Mit siebenundzwanzig Jahren hatte Jan noch immer mehrere Studienjahre vor sich, ehe er ernsthaft über seine Laufbahn nachzudenken brauchte. Er hatte ohne jede Schwierigkeit sein Abschlußexamen gemacht, und zwar auf Grund eines Studienplanes, der hundert Jahre vorher sehr sonderbar erschienen wäre. Seine Hauptfächer waren Mathematik und Physik gewesen, aber als Nebenfächer hatte er Philosophie und Musik gewählt. Selbst nach den hohen Anforderungen der Zeit war er ein erstklassiger Amateurpianist.

In drei Jahren würde er seinen Doktor der Physik machen, mit Astronomie als zweitem Fach. Das würde sehr harte Arbeit erfordern, aber Jan war damit ganz zufrieden. Er studierte an der vielleicht am schönsten gelegenen Universität der Welt: an der Universität Kapstadt am Fuß des Tafelberges.

Er hatte keine materiellen Sorgen, und doch war er unzufrieden und sah keinen Ausweg aus seiner Lage. Um alles noch schlimmer zu machen, hatte Majas eigenes Glück, obwohl er es ihr nicht im mindesten neidete, die Hauptursache seiner eigenen Nöte hervorgehoben.

Denn Jan litt noch immer an der romantischen Illusion, der Ursache von so viel Elend und so viel Poesie, daß jeder Mensch nur eine wirkliche Liebe in seinem Leben hat. In ungewöhnlich spätem Alter hatte er sein Herz zum ersten Male verloren, an eine Dame, die mehr wegen ihrer Schönheit als wegen ihrer Beständigkeit bekannt war. Rosita Tsien behauptete, völlig wahrheitsgemäß, das Blut der Mandschu-Kaiser in ihren Adern zu haben. Sie hatte noch immer viele Untertanen, darunter den größten Teil der Wissenschaftlichen Fakultät in Kapstadt. Jan war von ihrer zarten, blumenhaften Schönheit gefangengenommen worden, und die Angelegenheit war weit genug vorgeschritten, um ihre Beendigung um so bitterer zu machen. Er konnte sich nicht denken, was schiefgegangen war.

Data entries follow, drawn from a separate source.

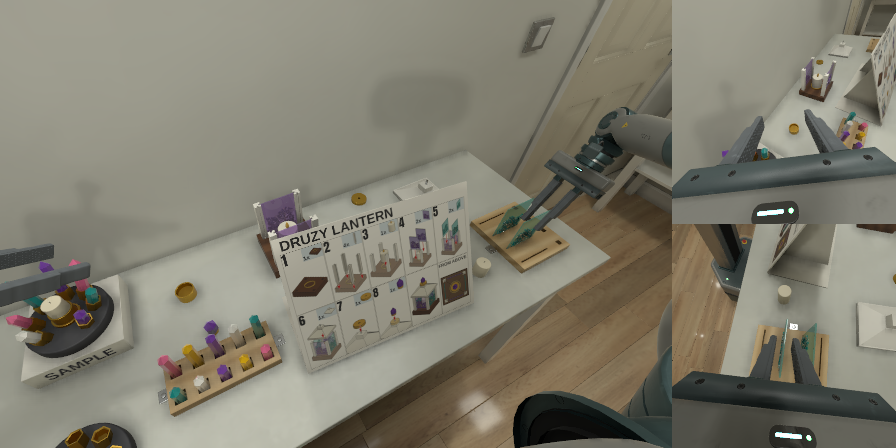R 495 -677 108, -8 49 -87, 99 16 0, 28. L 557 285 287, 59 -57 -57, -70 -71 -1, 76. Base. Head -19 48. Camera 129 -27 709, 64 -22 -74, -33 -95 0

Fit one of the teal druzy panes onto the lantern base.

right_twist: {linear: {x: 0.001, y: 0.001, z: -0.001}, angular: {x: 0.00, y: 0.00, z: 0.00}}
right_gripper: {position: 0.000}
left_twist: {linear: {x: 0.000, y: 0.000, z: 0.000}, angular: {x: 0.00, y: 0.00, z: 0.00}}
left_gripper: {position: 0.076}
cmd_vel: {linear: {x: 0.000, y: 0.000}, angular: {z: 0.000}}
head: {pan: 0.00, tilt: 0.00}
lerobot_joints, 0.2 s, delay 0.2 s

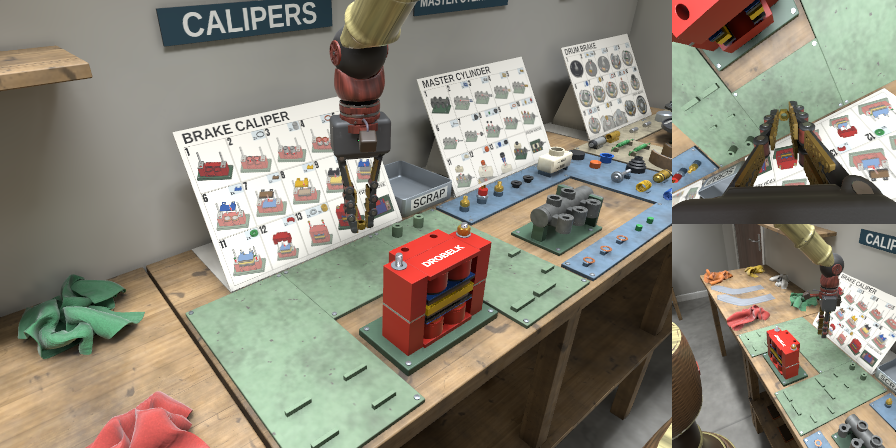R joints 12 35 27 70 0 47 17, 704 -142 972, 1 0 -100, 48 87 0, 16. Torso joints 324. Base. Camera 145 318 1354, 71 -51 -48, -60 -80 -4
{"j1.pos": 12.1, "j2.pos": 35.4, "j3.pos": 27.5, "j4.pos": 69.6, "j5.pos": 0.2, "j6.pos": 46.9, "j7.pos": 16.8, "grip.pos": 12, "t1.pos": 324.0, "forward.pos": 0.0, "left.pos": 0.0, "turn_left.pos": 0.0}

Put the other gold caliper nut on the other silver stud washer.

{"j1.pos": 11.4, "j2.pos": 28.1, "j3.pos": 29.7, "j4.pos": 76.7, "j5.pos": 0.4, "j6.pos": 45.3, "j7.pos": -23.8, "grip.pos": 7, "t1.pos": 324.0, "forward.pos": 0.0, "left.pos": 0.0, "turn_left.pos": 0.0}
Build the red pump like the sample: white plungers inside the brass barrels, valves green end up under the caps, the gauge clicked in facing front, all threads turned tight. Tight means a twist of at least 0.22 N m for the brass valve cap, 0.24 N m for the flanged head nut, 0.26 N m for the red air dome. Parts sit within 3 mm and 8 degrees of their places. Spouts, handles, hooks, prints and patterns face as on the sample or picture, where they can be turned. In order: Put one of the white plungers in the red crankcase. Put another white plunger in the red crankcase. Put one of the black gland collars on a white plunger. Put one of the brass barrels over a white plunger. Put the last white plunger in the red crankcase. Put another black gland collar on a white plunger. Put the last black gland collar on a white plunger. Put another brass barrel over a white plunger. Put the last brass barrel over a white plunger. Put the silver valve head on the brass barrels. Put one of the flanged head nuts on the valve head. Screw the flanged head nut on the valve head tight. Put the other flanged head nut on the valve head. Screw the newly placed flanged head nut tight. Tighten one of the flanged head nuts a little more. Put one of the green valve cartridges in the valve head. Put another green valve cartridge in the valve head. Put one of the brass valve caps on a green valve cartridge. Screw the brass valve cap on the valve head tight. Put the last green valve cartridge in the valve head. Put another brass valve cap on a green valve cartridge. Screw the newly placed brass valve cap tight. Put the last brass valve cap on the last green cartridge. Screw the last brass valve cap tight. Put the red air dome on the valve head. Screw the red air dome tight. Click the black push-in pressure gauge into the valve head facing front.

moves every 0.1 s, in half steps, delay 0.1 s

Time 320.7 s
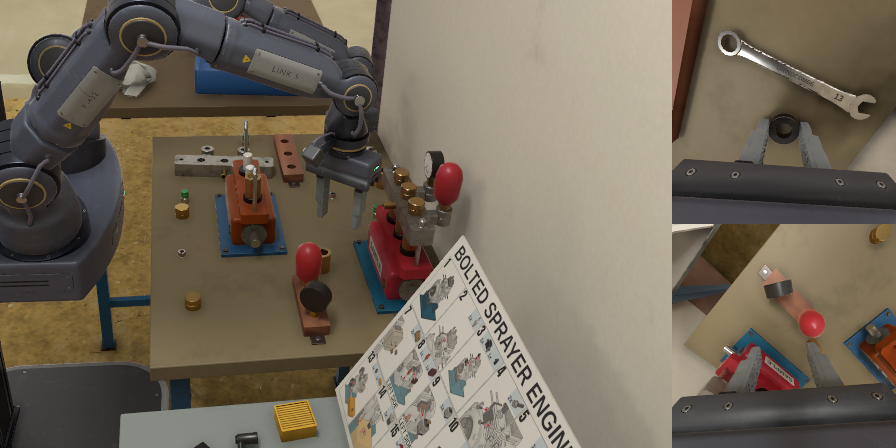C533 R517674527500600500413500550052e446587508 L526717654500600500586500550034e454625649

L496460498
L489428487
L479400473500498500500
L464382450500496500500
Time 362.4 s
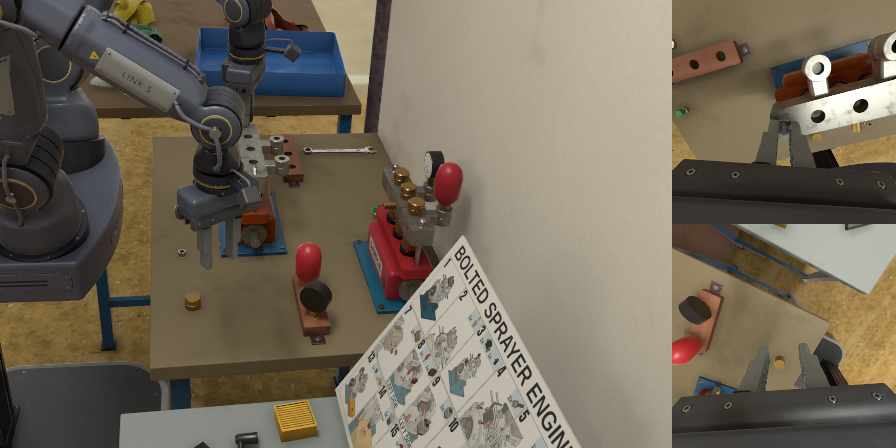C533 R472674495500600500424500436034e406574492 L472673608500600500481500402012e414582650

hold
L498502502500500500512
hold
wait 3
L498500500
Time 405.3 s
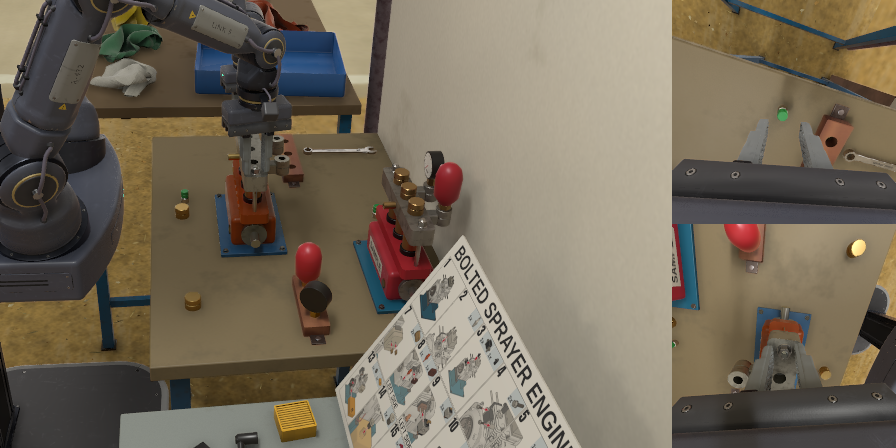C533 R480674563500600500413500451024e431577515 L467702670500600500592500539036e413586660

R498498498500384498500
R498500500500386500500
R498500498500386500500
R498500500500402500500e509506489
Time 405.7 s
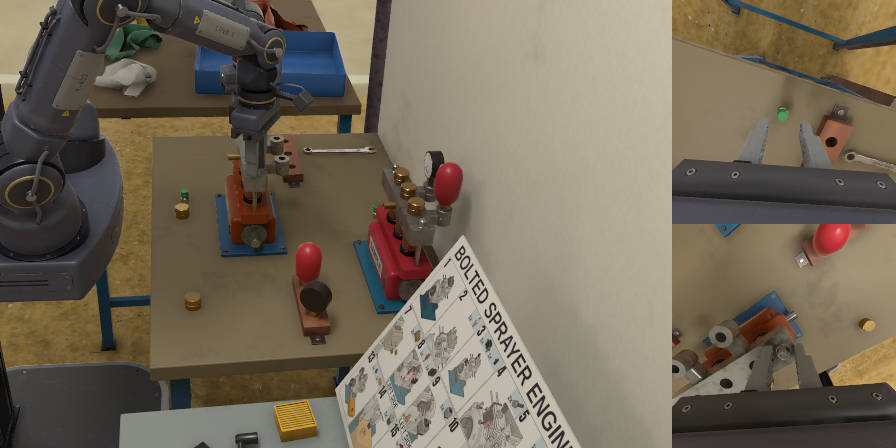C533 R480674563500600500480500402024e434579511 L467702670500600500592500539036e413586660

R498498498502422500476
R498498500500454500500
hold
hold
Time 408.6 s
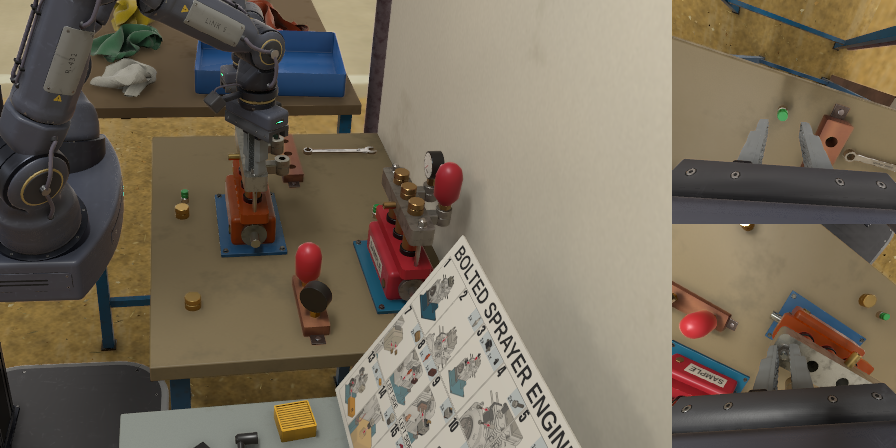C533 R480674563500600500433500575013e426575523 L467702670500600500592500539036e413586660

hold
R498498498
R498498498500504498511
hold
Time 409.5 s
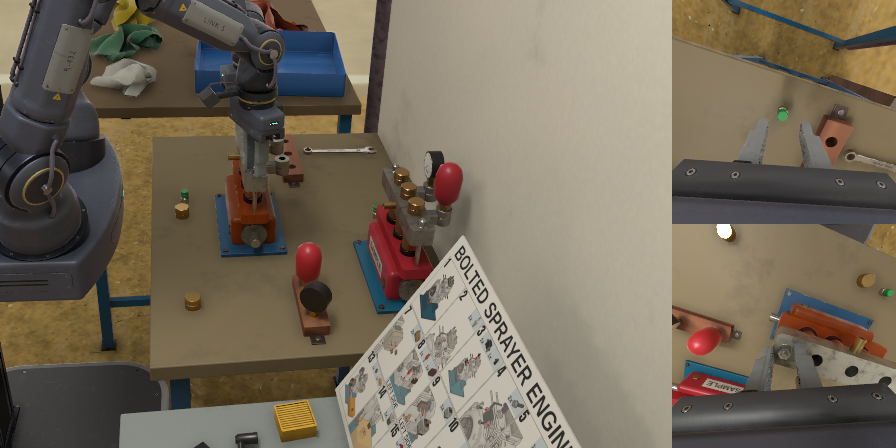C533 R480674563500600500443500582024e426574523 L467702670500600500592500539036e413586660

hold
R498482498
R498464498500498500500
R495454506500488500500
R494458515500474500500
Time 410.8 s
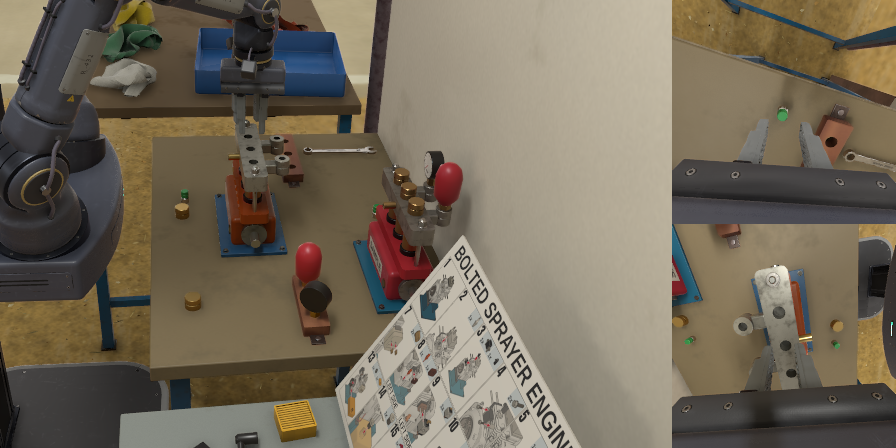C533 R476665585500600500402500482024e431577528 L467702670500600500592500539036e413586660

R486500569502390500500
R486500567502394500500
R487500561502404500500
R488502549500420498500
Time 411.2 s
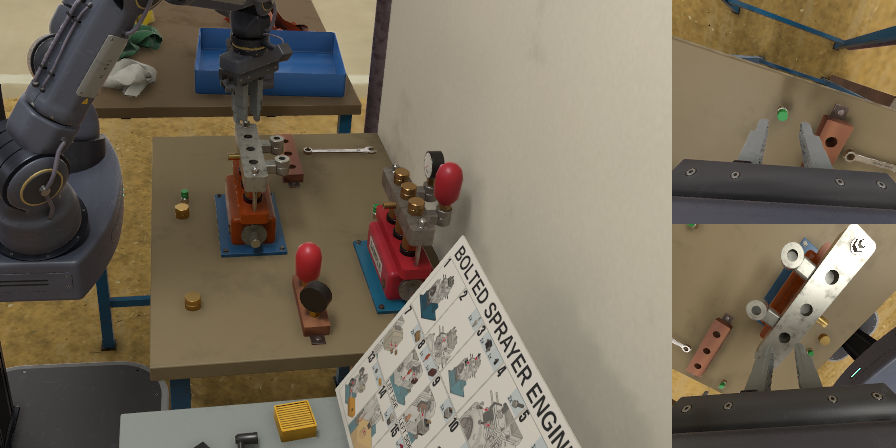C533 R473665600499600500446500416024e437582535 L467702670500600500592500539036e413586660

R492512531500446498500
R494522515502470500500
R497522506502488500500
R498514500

Er würde natürlich darüber hinwegkommen. Andere Männer hatten ähnliche Katastrophen überlebt, ohne nicht wiedergutzumachenden Schaden zu nehmen, und hatten sogar einen Punkt erreicht, an dem sie sagen konnten: „Ich bin überzeugt, ich hätte es bei einer solchen Frau nie wirklich ernst meinen können.“ Aber eine solche Einstellung lag noch in ferner Zukunft, und im Augenblick stand Jan mit dem Leben auf ganz schlechtem Fuß.

Sein anderer Kummer war weniger leicht zu heilen, denn er betraf die Einengung seines eigenen Ehrgeizes durch die Overlords. Jan war ein Romantiker, nicht nur im Herzen, sondern mit dem Verstand. Gleich so vielen andern jungen Männern hatte er, seit die Eroberung der Luft gesichert war, seine Träume und Phantasien die unerforschlichen Ozeane des Weltraums durchschweifen lassen.